Collection Title: Jackson Purchase Oral History Project – Schools and Education
Series Number: OH265
Interviewee: Peyton, Bill
Interviewer: Perry, Eura Sanford
Date interviewed: July 14, 1979
Processed by: O'Daniel, Hannah
Date processed: April 4, 2014
Description: 1 sound disc (50 minutes)
Abstract: Eura Perry describes attending the Beasley School in Graves County, Kentucky in the early 1900s. She noted that the schoolhouse was the site of community activities, from social events, meetings and church activities. She described the limited role of the county board of education in providing supplies for the school. She recounted how she was able to obtain a teacher's certificate after one year of high school. She told of the creation of West Kentucky Industrial College in Paducah and the various functions of the first building. She discussed her teaching jobs in one-room schools in Ballard County and Graves County, including who she boarded with, her salaries and the conditions of the buildings. She mentioned her desire to complete her high school education, which led her to enroll in West Kentucky Industrial College. She described her twelve years teaching at Lincoln Junior High School in Paducah and attending summer sessions at Indiana University. She recalled the various crops that her father grew and how his sorghum mill became a makeshift community center when it was planting time for the sorghum. She recounted her childhood home and various social gatherings in the community. She highlighted the destruction of the Paducah Flood of 1937 and the temporary displacement it caused. She ended the interview by explaining what moved her to become a teacher and advised “to thine own self be true,” to African American youth.

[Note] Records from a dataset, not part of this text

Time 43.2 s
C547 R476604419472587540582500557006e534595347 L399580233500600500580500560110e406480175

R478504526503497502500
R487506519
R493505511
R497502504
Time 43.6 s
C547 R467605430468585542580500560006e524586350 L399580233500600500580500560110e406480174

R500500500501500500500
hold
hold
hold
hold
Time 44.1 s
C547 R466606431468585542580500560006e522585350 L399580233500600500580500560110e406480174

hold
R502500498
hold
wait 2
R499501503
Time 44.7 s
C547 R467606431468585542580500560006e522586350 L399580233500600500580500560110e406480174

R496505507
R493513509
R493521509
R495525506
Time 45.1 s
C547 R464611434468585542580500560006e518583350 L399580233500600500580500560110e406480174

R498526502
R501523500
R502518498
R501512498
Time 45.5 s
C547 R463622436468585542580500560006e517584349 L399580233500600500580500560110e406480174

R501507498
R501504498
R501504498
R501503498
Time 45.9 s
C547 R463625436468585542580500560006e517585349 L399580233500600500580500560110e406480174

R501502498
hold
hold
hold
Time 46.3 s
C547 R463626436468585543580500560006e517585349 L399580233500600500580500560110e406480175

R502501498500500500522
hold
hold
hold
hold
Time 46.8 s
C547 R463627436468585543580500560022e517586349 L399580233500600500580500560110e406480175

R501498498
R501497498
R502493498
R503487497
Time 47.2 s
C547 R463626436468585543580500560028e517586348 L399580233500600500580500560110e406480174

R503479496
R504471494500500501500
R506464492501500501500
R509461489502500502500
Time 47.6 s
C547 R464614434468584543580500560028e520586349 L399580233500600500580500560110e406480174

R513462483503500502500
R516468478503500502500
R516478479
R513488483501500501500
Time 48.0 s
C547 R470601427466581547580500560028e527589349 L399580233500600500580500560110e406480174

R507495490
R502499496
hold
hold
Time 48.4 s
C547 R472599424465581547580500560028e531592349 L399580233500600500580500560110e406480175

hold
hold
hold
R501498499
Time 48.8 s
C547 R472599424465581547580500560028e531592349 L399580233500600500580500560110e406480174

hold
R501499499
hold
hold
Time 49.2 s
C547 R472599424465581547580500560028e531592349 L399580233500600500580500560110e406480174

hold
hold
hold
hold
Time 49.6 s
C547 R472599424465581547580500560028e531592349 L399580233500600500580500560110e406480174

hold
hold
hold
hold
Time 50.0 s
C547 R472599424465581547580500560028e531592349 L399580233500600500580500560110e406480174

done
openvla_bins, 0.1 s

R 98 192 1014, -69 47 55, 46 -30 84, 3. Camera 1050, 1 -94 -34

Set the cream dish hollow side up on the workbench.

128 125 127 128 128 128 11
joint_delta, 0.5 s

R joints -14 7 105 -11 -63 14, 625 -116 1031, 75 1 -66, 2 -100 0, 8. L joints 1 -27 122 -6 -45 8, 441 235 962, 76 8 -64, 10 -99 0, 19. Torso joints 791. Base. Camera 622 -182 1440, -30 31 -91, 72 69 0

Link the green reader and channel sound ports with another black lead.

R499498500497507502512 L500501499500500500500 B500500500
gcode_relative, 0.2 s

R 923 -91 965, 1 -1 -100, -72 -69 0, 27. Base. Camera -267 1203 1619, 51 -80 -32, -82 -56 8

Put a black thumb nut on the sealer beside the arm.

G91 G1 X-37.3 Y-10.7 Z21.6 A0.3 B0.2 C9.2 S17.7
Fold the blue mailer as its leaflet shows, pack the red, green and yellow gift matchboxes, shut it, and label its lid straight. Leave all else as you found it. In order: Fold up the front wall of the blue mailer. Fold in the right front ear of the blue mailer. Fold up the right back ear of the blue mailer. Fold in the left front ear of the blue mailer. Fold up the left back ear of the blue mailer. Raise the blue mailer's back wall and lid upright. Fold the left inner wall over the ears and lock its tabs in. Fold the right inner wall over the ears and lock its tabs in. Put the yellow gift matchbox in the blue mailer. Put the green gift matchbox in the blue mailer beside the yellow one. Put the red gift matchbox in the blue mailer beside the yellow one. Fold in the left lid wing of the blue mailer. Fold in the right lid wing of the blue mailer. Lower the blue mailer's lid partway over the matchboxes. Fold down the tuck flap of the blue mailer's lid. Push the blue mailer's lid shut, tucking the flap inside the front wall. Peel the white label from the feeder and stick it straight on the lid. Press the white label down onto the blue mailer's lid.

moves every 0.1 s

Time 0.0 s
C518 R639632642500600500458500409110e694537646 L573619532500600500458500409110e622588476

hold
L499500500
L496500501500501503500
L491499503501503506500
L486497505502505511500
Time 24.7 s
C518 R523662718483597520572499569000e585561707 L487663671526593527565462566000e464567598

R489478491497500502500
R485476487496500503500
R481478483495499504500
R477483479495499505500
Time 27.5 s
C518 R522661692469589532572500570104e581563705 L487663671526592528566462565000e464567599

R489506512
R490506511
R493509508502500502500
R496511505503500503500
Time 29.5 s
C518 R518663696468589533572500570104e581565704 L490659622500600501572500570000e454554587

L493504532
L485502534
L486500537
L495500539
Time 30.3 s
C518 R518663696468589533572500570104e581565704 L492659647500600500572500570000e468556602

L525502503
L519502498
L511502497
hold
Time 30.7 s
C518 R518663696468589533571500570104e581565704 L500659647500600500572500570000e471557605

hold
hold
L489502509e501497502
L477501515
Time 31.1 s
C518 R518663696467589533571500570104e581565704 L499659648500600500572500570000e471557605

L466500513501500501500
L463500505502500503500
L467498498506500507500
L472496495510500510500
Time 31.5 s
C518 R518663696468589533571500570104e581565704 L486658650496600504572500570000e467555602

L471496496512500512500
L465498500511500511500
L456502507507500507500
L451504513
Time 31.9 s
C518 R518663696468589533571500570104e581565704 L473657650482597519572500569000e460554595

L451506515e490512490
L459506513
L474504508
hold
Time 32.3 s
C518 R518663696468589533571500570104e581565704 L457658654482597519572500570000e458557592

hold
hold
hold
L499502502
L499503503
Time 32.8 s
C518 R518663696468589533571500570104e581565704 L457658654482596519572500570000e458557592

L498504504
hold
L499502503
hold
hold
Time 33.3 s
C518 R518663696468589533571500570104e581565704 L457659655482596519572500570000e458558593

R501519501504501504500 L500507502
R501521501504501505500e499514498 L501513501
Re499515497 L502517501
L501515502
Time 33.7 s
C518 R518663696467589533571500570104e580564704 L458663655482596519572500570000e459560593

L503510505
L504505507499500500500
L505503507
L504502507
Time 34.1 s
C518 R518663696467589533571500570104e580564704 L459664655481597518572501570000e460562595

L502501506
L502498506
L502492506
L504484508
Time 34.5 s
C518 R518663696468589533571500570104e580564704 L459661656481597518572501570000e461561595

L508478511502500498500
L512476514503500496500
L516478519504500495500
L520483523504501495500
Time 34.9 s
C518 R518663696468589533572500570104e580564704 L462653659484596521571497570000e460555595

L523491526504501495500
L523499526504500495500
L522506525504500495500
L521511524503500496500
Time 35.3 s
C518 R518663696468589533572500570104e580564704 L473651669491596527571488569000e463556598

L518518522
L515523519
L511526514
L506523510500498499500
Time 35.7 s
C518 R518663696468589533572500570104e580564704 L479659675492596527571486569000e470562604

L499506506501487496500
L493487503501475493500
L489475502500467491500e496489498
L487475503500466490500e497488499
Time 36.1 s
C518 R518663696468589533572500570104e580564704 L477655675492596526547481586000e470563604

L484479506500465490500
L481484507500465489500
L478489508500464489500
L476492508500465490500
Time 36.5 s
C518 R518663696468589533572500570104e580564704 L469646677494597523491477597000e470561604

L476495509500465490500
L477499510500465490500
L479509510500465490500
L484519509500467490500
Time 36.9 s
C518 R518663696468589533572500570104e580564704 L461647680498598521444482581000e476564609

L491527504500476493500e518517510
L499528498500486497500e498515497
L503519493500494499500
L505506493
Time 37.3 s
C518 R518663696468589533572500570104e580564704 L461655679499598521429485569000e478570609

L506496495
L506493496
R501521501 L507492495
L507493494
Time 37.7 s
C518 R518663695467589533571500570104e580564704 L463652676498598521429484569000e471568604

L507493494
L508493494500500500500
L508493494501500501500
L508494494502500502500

Biographical / Historical note: Eura Sanford Perry was born on May 6, 1900 in Mayfield, Kentucky. She was a daughter of Harvey and Ritterann Beasley Sanford. Her mother died early in her life, leaving her father to raise eight children. She attended Beasley School, whose maternal grandfather had donated the land for the school. She completed one year at Lincoln High School in Paducah, Kentucky and then took the teacher certification exam at West Kentucky Industrial College. Her first teaching position was for one term in Lovelaceville, Ballard County, Kentucky. The following term, she taught in Graves County. She paused her teaching career for three years to complete her high school education at West Kentucky Industrial College. She returned to teach for two years in the community of Campbell in Ballard County. She spent three years at Lane College in Jackson, Tennessee and one year at Kentucky State College, where she graduated with a Bachelor degree. She taught at Lincoln Junior High School for twelve years and attended summer sessions at Indiana University in Bloomington, Indiana. She met her husband, Dewitt Perry, in Bloomington and they married on July 29, 1943 in Ohio. After they married, she taught in Kentucky for one year before moving to Detroit, Michigan. Her last place of residence was in Lexington, Kentucky. She died at the age of 84 on September 18, 1984 and is buried in Paducah.
General information: No user access to original recordings. Use audio user copies, digital derivatives, transcripts, and/or tape indexes. This collection may be protected from unauthorized copying by the Copyright Law of the United States (Title 17, United States Code). Permission for reproduction must be requested from Murray State University.
Subject Headings / Descriptors:
Perry, Eura Sanford, 1900-1984.
Education – Kentucky – Paducah – History.
Education – Kentucky – Graves County – History.
Education – Kentucky – Ballard County – History.
Education – Kentucky – Mayfield – History.
Beasley School (Graves County, Ky.)
Lincoln High School (Paducah, Ky.)
West Kentucky Industrial College (Paducah, Ky.)
Kentucky – Race relations.
Paducah (Ky.) – Flood, 1937.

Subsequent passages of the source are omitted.